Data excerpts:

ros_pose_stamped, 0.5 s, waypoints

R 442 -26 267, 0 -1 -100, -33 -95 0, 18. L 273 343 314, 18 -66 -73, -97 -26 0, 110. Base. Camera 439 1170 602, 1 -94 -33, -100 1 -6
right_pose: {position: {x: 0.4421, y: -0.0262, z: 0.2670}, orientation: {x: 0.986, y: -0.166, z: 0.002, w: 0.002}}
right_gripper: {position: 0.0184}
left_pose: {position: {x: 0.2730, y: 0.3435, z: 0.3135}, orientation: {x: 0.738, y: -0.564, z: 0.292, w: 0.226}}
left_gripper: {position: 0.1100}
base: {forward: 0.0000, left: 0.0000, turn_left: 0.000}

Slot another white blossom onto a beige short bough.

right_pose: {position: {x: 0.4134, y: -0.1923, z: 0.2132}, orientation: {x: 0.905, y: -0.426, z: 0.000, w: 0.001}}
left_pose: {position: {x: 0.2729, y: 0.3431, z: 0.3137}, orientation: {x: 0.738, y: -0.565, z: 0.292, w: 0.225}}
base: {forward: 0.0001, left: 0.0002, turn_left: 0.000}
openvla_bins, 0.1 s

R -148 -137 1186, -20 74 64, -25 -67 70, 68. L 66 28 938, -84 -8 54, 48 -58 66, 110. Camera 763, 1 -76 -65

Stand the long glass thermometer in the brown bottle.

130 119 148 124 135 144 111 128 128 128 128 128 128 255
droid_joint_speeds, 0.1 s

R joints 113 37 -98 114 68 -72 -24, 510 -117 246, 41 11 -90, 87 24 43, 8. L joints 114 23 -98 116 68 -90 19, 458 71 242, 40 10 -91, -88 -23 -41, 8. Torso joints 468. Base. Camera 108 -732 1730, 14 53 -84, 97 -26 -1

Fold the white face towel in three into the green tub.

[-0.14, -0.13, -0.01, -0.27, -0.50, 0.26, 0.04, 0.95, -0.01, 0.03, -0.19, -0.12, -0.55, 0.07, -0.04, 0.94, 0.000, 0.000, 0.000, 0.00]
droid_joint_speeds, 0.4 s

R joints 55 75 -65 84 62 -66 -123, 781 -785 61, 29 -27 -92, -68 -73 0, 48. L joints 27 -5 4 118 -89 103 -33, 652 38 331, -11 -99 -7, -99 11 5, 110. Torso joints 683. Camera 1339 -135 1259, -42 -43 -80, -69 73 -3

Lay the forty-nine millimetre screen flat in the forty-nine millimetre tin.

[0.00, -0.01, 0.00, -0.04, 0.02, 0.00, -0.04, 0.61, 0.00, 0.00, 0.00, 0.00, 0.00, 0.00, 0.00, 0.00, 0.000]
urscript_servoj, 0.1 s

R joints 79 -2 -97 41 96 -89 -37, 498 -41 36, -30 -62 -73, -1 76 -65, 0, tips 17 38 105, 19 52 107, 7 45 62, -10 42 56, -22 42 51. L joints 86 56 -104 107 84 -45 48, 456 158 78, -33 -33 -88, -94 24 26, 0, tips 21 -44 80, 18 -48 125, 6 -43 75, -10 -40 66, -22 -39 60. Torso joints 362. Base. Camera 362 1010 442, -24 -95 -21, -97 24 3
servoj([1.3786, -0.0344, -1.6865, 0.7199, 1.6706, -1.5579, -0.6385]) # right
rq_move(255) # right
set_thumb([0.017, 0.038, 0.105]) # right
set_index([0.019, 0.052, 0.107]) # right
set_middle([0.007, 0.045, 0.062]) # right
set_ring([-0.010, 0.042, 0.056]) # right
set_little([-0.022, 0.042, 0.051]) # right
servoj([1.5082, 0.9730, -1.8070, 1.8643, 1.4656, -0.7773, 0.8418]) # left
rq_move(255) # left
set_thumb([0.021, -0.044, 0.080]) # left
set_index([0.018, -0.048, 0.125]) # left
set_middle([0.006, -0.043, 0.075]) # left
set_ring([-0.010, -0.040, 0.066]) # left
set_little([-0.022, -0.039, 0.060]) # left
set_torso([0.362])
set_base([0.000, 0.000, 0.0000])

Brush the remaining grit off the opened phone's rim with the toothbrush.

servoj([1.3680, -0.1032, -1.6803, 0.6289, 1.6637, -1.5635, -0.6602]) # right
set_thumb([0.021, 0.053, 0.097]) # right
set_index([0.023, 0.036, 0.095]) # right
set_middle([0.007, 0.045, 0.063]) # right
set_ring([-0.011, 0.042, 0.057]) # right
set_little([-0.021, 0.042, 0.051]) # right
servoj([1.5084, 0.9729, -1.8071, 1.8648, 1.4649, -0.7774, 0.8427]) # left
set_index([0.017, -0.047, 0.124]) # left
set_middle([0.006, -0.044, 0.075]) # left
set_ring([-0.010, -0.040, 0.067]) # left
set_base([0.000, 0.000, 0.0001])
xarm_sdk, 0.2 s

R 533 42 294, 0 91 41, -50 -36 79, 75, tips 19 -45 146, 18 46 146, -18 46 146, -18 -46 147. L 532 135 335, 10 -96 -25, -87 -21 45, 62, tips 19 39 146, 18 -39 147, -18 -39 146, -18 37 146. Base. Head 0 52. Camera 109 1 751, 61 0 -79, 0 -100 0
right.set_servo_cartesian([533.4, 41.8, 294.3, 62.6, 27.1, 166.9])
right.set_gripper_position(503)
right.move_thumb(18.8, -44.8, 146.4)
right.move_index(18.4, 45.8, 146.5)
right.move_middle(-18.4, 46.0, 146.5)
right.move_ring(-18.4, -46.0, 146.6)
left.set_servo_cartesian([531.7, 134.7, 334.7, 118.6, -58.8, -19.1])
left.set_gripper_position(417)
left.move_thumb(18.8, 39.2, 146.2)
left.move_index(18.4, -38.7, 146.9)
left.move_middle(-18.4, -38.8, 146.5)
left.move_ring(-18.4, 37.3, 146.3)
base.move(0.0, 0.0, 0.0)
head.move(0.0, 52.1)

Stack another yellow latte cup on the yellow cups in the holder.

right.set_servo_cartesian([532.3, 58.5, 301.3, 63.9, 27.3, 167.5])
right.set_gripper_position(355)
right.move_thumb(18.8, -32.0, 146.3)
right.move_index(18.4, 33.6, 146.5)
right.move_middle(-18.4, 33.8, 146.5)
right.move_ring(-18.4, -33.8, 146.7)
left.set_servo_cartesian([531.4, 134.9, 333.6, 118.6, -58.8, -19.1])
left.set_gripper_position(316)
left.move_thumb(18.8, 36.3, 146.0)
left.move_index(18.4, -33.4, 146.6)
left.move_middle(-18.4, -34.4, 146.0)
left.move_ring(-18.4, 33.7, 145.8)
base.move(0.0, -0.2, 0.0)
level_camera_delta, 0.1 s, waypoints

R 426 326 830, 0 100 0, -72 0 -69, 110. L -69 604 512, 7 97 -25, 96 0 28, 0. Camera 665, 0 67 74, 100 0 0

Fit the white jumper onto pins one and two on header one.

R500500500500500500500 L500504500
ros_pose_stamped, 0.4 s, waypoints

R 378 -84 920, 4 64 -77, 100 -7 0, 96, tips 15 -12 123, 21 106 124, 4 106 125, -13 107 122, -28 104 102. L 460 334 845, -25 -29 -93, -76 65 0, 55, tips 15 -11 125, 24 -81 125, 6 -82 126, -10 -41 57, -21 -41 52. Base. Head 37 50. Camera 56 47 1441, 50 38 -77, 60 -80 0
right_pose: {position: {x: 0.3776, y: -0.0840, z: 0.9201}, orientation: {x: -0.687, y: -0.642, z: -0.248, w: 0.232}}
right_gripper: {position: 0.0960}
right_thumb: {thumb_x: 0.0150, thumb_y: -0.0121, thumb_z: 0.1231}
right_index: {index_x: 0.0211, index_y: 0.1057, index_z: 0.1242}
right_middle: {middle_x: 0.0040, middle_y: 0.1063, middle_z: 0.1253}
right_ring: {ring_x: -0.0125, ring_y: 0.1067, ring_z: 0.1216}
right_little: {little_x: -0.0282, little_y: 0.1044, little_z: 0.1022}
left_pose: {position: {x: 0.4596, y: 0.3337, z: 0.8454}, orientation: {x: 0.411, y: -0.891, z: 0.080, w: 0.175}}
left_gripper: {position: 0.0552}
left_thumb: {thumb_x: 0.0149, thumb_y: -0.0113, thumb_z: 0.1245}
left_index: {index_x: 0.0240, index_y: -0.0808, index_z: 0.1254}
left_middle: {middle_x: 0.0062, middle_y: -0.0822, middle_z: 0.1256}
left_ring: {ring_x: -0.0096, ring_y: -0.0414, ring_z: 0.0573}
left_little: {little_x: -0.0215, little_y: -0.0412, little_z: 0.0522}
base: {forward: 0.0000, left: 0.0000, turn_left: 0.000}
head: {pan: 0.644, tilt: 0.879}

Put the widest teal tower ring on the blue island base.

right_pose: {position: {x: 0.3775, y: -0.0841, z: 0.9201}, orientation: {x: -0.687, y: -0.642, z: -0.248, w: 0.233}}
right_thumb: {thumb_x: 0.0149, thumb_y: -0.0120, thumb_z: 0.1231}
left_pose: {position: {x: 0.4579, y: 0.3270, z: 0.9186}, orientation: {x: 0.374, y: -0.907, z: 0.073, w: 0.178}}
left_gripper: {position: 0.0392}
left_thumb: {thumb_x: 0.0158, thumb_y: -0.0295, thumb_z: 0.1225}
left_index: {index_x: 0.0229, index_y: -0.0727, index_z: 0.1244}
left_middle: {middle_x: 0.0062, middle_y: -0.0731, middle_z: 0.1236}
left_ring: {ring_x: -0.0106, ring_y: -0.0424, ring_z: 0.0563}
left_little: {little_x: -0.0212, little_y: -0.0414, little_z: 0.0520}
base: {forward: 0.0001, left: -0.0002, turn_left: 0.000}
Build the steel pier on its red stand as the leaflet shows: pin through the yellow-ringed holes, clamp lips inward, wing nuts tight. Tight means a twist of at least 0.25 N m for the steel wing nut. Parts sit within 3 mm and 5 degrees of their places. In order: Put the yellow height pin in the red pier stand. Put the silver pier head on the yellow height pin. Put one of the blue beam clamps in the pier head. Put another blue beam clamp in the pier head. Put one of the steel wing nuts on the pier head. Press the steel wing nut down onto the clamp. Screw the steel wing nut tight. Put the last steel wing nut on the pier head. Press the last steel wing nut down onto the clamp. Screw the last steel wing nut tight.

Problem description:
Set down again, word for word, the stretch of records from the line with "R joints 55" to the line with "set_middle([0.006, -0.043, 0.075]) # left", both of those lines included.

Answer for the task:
R joints 55 75 -65 84 62 -66 -123, 781 -785 61, 29 -27 -92, -68 -73 0, 48. L joints 27 -5 4 118 -89 103 -33, 652 38 331, -11 -99 -7, -99 11 5, 110. Torso joints 683. Camera 1339 -135 1259, -42 -43 -80, -69 73 -3

Lay the forty-nine millimetre screen flat in the forty-nine millimetre tin.

[0.00, -0.01, 0.00, -0.04, 0.02, 0.00, -0.04, 0.61, 0.00, 0.00, 0.00, 0.00, 0.00, 0.00, 0.00, 0.00, 0.000]
urscript_servoj, 0.1 s

R joints 79 -2 -97 41 96 -89 -37, 498 -41 36, -30 -62 -73, -1 76 -65, 0, tips 17 38 105, 19 52 107, 7 45 62, -10 42 56, -22 42 51. L joints 86 56 -104 107 84 -45 48, 456 158 78, -33 -33 -88, -94 24 26, 0, tips 21 -44 80, 18 -48 125, 6 -43 75, -10 -40 66, -22 -39 60. Torso joints 362. Base. Camera 362 1010 442, -24 -95 -21, -97 24 3
servoj([1.3786, -0.0344, -1.6865, 0.7199, 1.6706, -1.5579, -0.6385]) # right
rq_move(255) # right
set_thumb([0.017, 0.038, 0.105]) # right
set_index([0.019, 0.052, 0.107]) # right
set_middle([0.007, 0.045, 0.062]) # right
set_ring([-0.010, 0.042, 0.056]) # right
set_little([-0.022, 0.042, 0.051]) # right
servoj([1.5082, 0.9730, -1.8070, 1.8643, 1.4656, -0.7773, 0.8418]) # left
rq_move(255) # left
set_thumb([0.021, -0.044, 0.080]) # left
set_index([0.018, -0.048, 0.125]) # left
set_middle([0.006, -0.043, 0.075]) # left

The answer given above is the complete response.